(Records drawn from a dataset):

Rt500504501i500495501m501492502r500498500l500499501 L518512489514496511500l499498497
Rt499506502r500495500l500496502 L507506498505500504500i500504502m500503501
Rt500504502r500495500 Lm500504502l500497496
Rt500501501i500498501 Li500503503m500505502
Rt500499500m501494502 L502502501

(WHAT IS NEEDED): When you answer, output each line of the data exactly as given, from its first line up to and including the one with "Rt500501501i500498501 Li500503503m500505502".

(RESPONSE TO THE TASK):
Rt500504501i500495501m501492502r500498500l500499501 L518512489514496511500l499498497
Rt499506502r500495500l500496502 L507506498505500504500i500504502m500503501
Rt500504502r500495500 Lm500504502l500497496
Rt500501501i500498501 Li500503503m500505502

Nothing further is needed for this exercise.